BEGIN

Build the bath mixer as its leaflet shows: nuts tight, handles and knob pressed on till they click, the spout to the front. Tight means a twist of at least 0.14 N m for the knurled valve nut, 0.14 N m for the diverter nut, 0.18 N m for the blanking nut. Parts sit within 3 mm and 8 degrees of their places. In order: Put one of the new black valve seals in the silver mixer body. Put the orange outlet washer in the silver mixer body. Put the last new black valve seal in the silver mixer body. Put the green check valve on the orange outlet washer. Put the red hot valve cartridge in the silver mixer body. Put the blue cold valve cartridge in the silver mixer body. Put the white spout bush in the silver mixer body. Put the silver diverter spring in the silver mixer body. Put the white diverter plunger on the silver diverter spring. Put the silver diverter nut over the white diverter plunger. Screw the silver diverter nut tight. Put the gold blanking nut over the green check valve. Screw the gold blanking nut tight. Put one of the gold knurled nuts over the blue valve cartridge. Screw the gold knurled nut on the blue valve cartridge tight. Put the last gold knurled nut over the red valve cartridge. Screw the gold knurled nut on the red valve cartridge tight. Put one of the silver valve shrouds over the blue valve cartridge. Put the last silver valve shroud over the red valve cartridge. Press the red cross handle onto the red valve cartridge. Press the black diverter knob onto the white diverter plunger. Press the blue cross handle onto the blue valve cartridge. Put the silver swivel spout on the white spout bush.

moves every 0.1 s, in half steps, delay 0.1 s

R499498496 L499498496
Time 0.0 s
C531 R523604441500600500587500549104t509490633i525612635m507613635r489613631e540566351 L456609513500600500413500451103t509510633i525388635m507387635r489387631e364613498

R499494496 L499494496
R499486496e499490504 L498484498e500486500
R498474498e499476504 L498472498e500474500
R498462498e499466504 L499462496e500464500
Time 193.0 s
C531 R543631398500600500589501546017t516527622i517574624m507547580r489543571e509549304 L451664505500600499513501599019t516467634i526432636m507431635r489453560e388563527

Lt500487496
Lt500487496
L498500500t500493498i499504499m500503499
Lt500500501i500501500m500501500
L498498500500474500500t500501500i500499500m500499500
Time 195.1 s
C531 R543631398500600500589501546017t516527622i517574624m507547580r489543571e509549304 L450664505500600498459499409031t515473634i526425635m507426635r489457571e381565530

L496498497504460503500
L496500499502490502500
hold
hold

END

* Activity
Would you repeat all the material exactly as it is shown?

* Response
Build the bath mixer as its leaflet shows: nuts tight, handles and knob pressed on till they click, the spout to the front. Tight means a twist of at least 0.14 N m for the knurled valve nut, 0.14 N m for the diverter nut, 0.18 N m for the blanking nut. Parts sit within 3 mm and 8 degrees of their places. In order: Put one of the new black valve seals in the silver mixer body. Put the orange outlet washer in the silver mixer body. Put the last new black valve seal in the silver mixer body. Put the green check valve on the orange outlet washer. Put the red hot valve cartridge in the silver mixer body. Put the blue cold valve cartridge in the silver mixer body. Put the white spout bush in the silver mixer body. Put the silver diverter spring in the silver mixer body. Put the white diverter plunger on the silver diverter spring. Put the silver diverter nut over the white diverter plunger. Screw the silver diverter nut tight. Put the gold blanking nut over the green check valve. Screw the gold blanking nut tight. Put one of the gold knurled nuts over the blue valve cartridge. Screw the gold knurled nut on the blue valve cartridge tight. Put the last gold knurled nut over the red valve cartridge. Screw the gold knurled nut on the red valve cartridge tight. Put one of the silver valve shrouds over the blue valve cartridge. Put the last silver valve shroud over the red valve cartridge. Press the red cross handle onto the red valve cartridge. Press the black diverter knob onto the white diverter plunger. Press the blue cross handle onto the blue valve cartridge. Put the silver swivel spout on the white spout bush.

moves every 0.1 s, in half steps, delay 0.1 s

R499498496 L499498496
Time 0.0 s
C531 R523604441500600500587500549104t509490633i525612635m507613635r489613631e540566351 L456609513500600500413500451103t509510633i525388635m507387635r489387631e364613498

R499494496 L499494496
R499486496e499490504 L498484498e500486500
R498474498e499476504 L498472498e500474500
R498462498e499466504 L499462496e500464500
Time 193.0 s
C531 R543631398500600500589501546017t516527622i517574624m507547580r489543571e509549304 L451664505500600499513501599019t516467634i526432636m507431635r489453560e388563527

Lt500487496
Lt500487496
L498500500t500493498i499504499m500503499
Lt500500501i500501500m500501500
L498498500500474500500t500501500i500499500m500499500
Time 195.1 s
C531 R543631398500600500589501546017t516527622i517574624m507547580r489543571e509549304 L450664505500600498459499409031t515473634i526425635m507426635r489457571e381565530

L496498497504460503500
L496500499502490502500
hold
hold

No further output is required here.